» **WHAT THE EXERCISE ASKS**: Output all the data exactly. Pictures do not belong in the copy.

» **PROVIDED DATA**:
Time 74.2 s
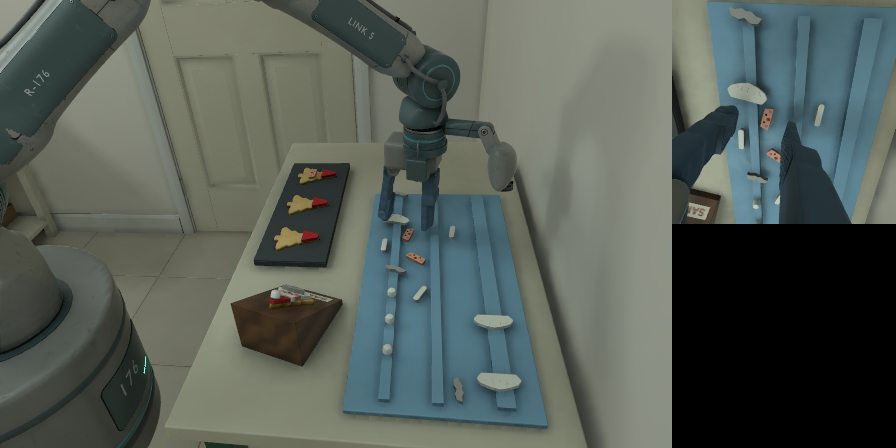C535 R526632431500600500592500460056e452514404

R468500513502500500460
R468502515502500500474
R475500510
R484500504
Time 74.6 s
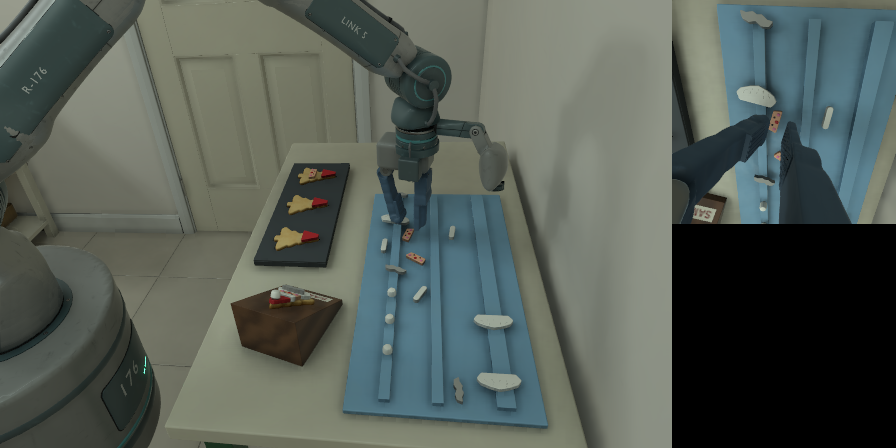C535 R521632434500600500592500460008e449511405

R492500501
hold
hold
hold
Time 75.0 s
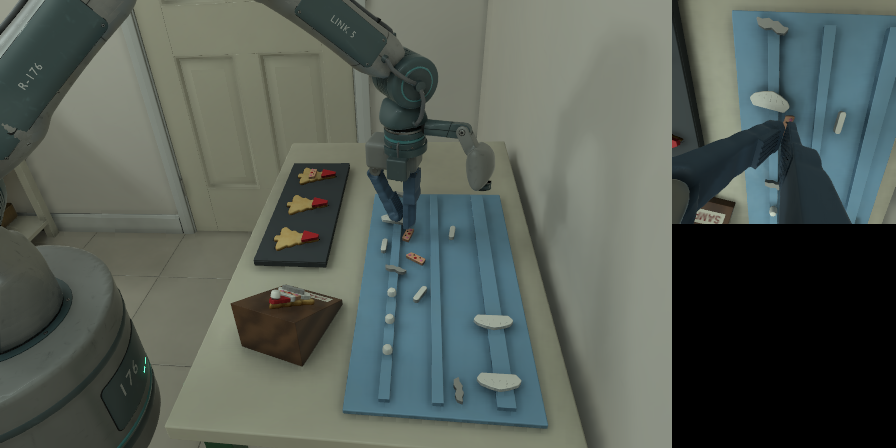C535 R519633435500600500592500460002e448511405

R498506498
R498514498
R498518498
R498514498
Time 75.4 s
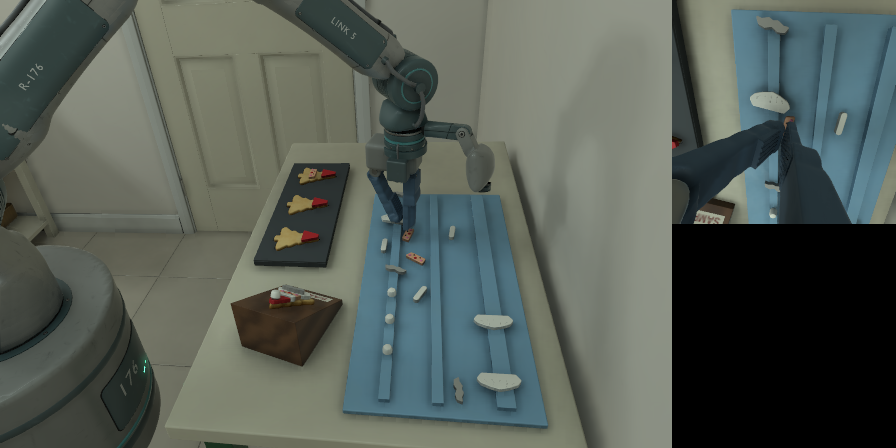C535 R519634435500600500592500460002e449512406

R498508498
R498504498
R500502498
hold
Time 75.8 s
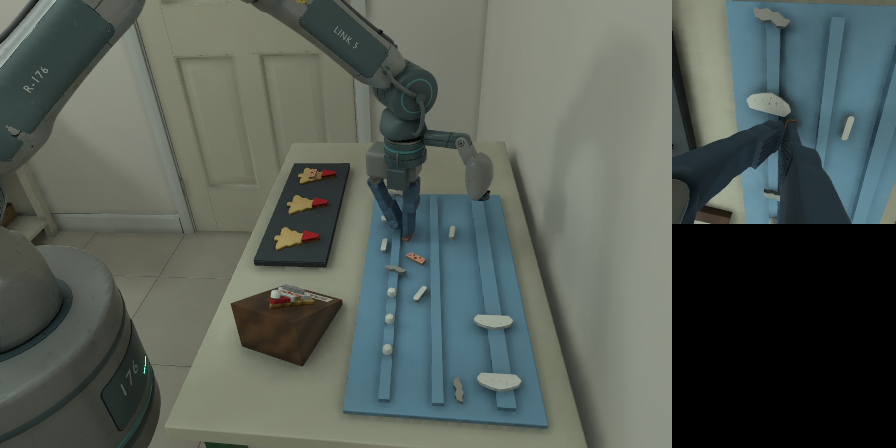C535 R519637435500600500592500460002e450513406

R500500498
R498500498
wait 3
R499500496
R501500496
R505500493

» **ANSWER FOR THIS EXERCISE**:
Time 74.2 s
C535 R526632431500600500592500460056e452514404

R468500513502500500460
R468502515502500500474
R475500510
R484500504
Time 74.6 s
C535 R521632434500600500592500460008e449511405

R492500501
hold
hold
hold
Time 75.0 s
C535 R519633435500600500592500460002e448511405

R498506498
R498514498
R498518498
R498514498
Time 75.4 s
C535 R519634435500600500592500460002e449512406

R498508498
R498504498
R500502498
hold
Time 75.8 s
C535 R519637435500600500592500460002e450513406

R500500498
R498500498
wait 3
R499500496
R501500496
R505500493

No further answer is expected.